Moreover, having a "flag day" to replace BGP with a new protocol is
not viable in practice.  We cannot simply "reboot the Internet."

Yet, BGP has one key feature that makes real change tantalizingly
possible: any system that sends BGP messages to a router in the
appropriate format can tell the router what routes to use.  This
enables us to change everything about interdomain routing, while still
speaking to the legacy routers in terms they can understand.  In our
work on the Routing Control Platform (RCP) [1], we exploit this
observation and propose a three-step evolution to a new interdomain
routing architecture:

1. Path selection in a single domain: In the first phase, the RCP has
internal BGP (iBGP) sessions with the operational routers in a single
Autonomous System (AS).  This requires just a small configuration
change on the routers (to exchange iBGP messages with the RCP, rather
than one another), and enables the RCP to make customized routing
decisions for each destination prefix on behalf of each router.  This 
phase enables more flexible traffic engineering and network maintenance, 
and allows the AS to avoid routing anomalies such as protocol oscillation,
forwarding loops, and black holes by explicitly enforcing correctness
constraints.  These capabilities provide a powerful incentive for an
AS to deploy the RCP even if other ASes have not.

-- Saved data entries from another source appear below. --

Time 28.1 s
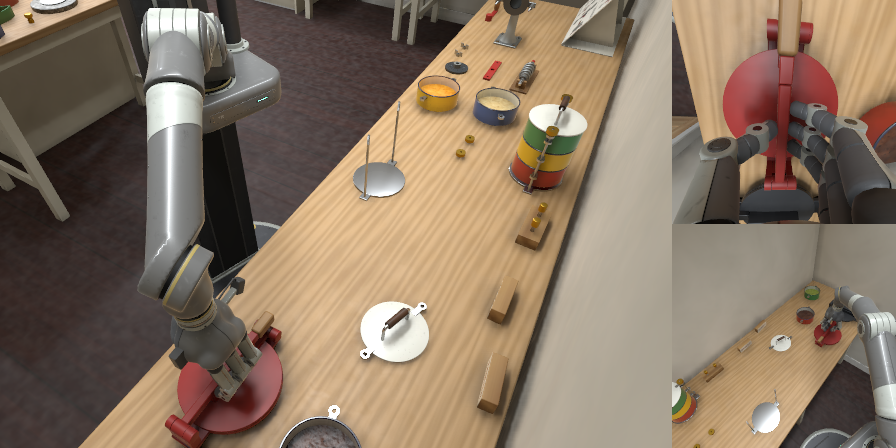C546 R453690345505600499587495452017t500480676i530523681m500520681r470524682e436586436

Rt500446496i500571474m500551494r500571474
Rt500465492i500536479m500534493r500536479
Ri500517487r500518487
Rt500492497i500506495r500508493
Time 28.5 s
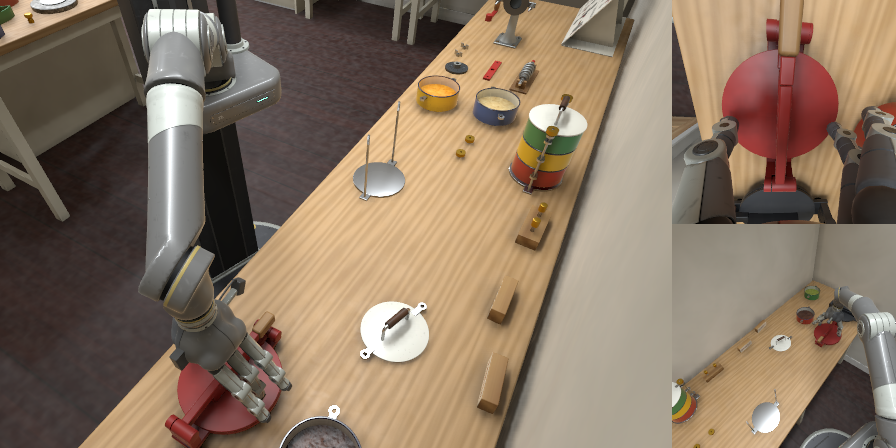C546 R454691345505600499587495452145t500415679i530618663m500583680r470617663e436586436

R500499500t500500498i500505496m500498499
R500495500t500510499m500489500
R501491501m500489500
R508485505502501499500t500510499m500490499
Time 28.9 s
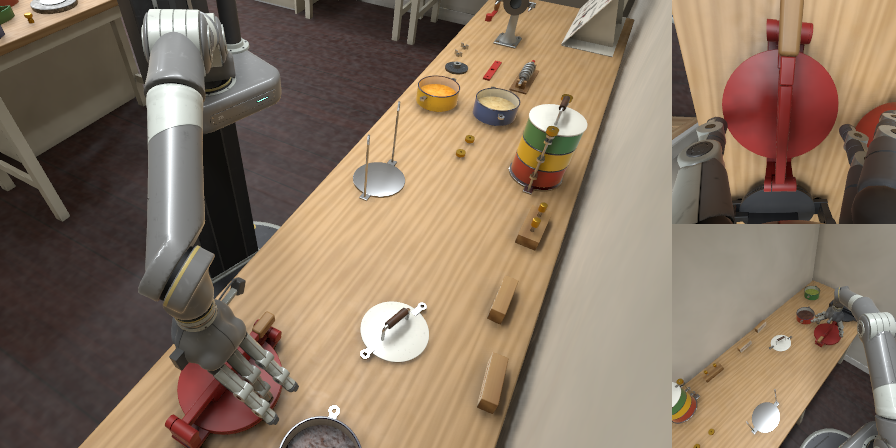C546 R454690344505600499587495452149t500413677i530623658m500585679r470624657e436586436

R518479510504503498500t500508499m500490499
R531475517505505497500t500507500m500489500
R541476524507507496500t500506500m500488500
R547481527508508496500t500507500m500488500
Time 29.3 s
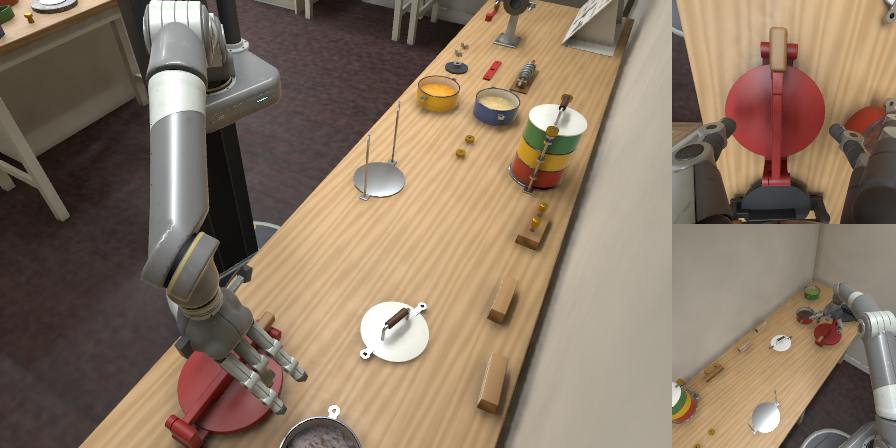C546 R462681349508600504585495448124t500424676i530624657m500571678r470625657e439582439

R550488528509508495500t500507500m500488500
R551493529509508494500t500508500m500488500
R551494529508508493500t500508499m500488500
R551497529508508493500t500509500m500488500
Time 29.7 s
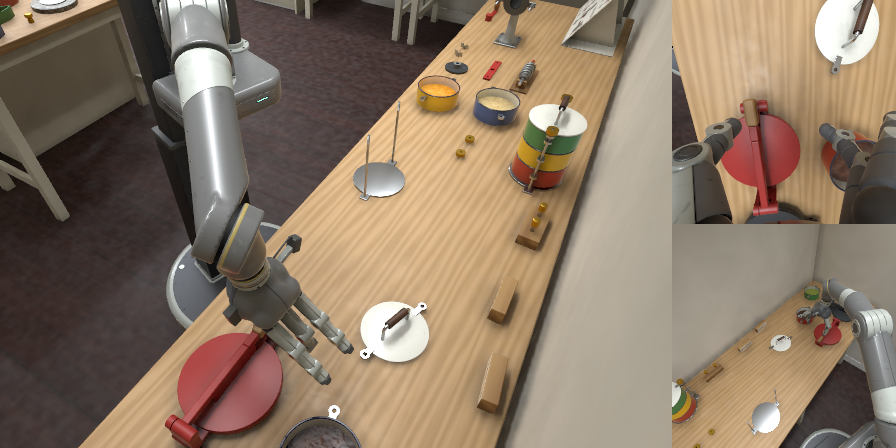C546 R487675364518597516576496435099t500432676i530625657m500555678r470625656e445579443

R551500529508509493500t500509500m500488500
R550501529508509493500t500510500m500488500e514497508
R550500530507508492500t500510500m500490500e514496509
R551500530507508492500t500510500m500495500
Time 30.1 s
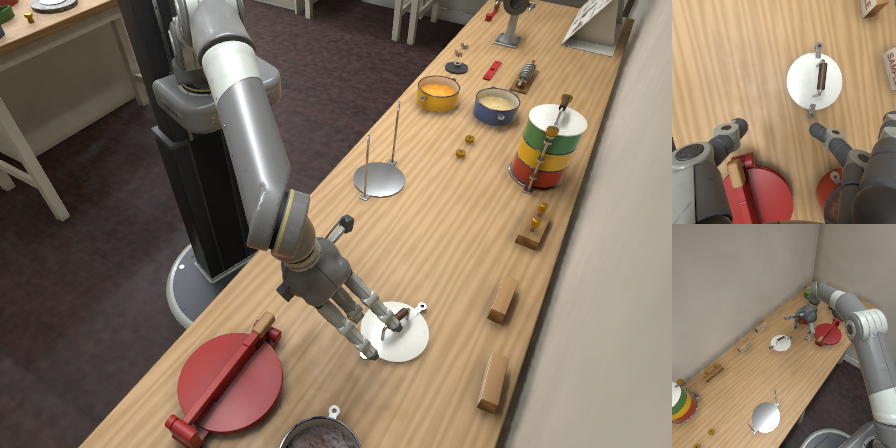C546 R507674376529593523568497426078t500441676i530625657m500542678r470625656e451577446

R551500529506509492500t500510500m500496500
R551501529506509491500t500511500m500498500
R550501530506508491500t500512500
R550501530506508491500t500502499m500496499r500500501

2. Flexible routing policy in a single domain: In the second phase, the
RCP has external BGP (eBGP) sessions directly with the border routers
in neighboring ASes.  This requires the neighboring domains to make a small
change to the configuration of the eBGP sessions on their border routers
to exchange BGP messages with the RCP.  As a result, the RCP has complete
control over the sending and receiving of BGP messages, as well as the
policies for path selection and export.  The operational routers no 
longer have any BGP configuration state, except for the iBGP sessions
to the RCP.  This phase enables the use of new policy specification 
languages, intelligent route-flap damping, minimization of the number 
of routing-table entries on the routers, and many other applications.

3. Redefinition of interdomain routing: In the third phase, ASes coordinate 
interdomain routing directly through their RCPs.  This requires the 
participating ASes to run an interdomain routing protocol between
their RCPs, while still communicating with legacy routers via iBGP.
Although the RCPs could conceivably run a policy-based, path-vector
protocol like BGP, they need not.  For example, a new routing protocol
could attach prices to advertised routes or explicitly support inter-AS
negotiation.  RCPs could also base their routing decisions on measured
end-to-end performance, as proposed in work on overlay networks, and 
even make the performance statistics available to end-host overlays
through appropriate interfaces.  The RCP could also be used to deploy an 
interdomain routing protocol with better security properties than BGP.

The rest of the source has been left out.